I’m not entirely sure where to start with this film, other than to say it’s a film that you should go and see and whether you like this film or hate this film, it will be unlike anything you are likely to ever see. It goes from a little off to what I can only assume was Aronofsky’s crazy dream one night. It starts with a claustrophobic nervy first act into continuously rising insanity. A haunted house littered with stories from the Old Testament such as the Garden of Eden, Adam and Eve and Cain and Abel and an idea of how celebrity worship can go very wrong.

None of the characters in the film are given names but are given titles, mother, Him, Man and Woman which did set off a few alarm bells but could just as easily be missed. It’s centred in a single location, a large isolated house that the Mother character (Jennifer Lawrence) is rebuilding after a fire, the same house that her husband, Him (Javier Bardem) previously owned. The 20 year age difference is mentioned in the film and is deliberate plot point in the film. Bardem plays the villain so well it is hard not to see him that way to begin with but in this he is a struggling poet and in truth, just a man. They have a visitor to their house, Man (Ed Harris) who is invited to stay the night and is then joined the following morning by his wife, Woman (Michelle Pfeiffer), both times they are invited to stay by Bardem and both times you get shots of Lawrence looking concerned.

The handheld camera style follows Lawrence for the entire film, moving throughout the house as if you are attached to her by a piece of string. Almost every shot is either a close up of Lawrence of a wider view from her perspective. This does give an interesting insight into her fairly insecure character’s life and you do get a sense of how she is feeling as her life begins to fall apart around her. In most films youth is shown as a positive but here it is the weakness and brings misery with the Mother character showing less social confidence from the start.

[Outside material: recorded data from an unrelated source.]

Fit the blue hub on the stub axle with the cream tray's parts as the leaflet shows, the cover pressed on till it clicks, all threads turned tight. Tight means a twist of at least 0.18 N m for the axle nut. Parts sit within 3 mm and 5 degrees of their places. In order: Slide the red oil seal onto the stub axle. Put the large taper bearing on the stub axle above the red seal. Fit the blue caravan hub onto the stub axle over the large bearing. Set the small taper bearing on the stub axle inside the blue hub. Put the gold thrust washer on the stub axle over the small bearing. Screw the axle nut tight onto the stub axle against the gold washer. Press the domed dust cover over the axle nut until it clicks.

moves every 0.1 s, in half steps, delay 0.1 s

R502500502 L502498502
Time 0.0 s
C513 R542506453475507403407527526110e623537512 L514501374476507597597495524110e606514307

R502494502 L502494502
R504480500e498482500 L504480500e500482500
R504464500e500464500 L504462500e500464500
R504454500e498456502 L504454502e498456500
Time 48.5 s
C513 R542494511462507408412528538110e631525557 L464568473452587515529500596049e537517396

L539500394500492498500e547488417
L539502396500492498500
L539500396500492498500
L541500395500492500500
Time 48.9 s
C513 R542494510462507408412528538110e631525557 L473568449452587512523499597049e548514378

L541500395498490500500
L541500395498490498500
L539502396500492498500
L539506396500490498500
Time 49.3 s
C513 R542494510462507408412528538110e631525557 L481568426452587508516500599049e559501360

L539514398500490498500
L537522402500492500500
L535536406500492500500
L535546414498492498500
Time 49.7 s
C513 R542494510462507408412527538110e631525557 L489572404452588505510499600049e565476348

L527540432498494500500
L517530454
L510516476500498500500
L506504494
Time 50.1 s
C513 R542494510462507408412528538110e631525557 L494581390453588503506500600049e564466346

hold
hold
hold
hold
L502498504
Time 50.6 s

One of the things that really helps set the atmosphere in the film is the lack of music score. You hear every footstep, every knock on the door and every whisper around you from Lawrence’s perspective. I’m not 100% sure what to make of this film and I think it will take at least another viewing before I can determine that but if nothing else this will be a film that will raise questions about deeper meaning in lectures at College’s and University’s for years to come.